Rapid and Liquid-Based Selection of Genetic Switches Using Nucleoside Kinase Fused with Aminoglycoside Phosphotransferase

The evolutionary design of genetic switches and circuits requires iterative rounds of positive (ON-) and negative (OFF-) selection. We previously reported a rapid OFF selection system based on the kinase activity of herpes simplex virus thymidine kinase (hsvTK) on the artificial mutator nucleoside dP. By fusing hsvTK with the kanamycin resistance marker aminoglycoside-(3’)-phosphotransferase (APH), we established a novel selector system for genetic switches. Due to the bactericidal nature of kanamycin and nucleoside-based lethal mutagenesis, both positive and negative selection could be completed within several hours. Using this new selector system, we isolated a series of homoserine lactone-inducible genetic switches with different expression efficiencies from libraries of the Vibrio fischeri lux promoter in two days, using only liquid handling.
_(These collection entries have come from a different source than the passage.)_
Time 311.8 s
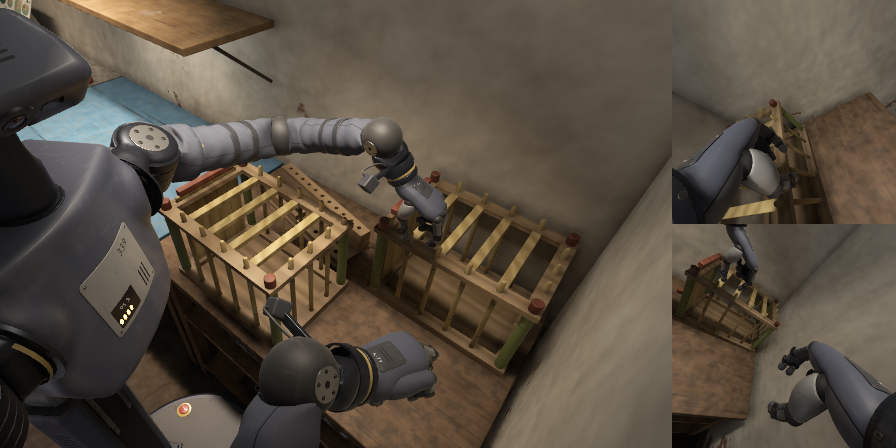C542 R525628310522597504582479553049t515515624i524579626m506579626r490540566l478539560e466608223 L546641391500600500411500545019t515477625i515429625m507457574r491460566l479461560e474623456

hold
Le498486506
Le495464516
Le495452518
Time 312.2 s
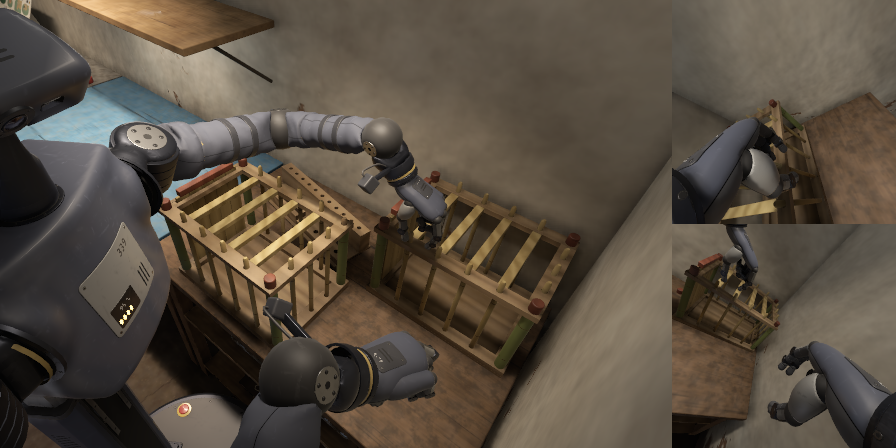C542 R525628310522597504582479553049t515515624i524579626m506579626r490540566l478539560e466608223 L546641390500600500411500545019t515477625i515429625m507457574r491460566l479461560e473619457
基因开关与基因回路的进化设计需要多轮正负（开/关）筛选。此前我们报道了一套基于单纯疱疹病毒胸苷激酶（herpes simplex virus thymidine kinase, hsvTK）对人工诱变核苷dP的激酶活性的快速负筛选系统。通过将hsvTK与卡那霉素抗性标记氨基糖苷-(3’)-磷酸转移酶（aminoglycoside-(3’)-phosphotransferase, APH）融合，我们构建了一套用于基因开关研究的新型筛选系统。鉴于卡那霉素的杀菌特性与核苷类致死诱变作用，正负筛选均可在数小时内完成。利用这套新型筛选系统，我们仅通过液体操作，在两天内从费氏弧菌lux启动子文库中分离得到一系列具有不同表达效率的高丝氨酸内酯诱导型基因开关。